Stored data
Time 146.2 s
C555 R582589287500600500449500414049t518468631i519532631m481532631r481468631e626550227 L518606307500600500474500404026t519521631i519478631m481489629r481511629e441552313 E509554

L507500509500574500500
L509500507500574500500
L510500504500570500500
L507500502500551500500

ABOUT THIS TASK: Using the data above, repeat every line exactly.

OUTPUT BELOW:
Time 146.2 s
C555 R582589287500600500449500414049t518468631i519532631m481532631r481468631e626550227 L518606307500600500474500404026t519521631i519478631m481489629r481511629e441552313 E509554

L507500509500574500500
L509500507500574500500
L510500504500570500500
L507500502500551500500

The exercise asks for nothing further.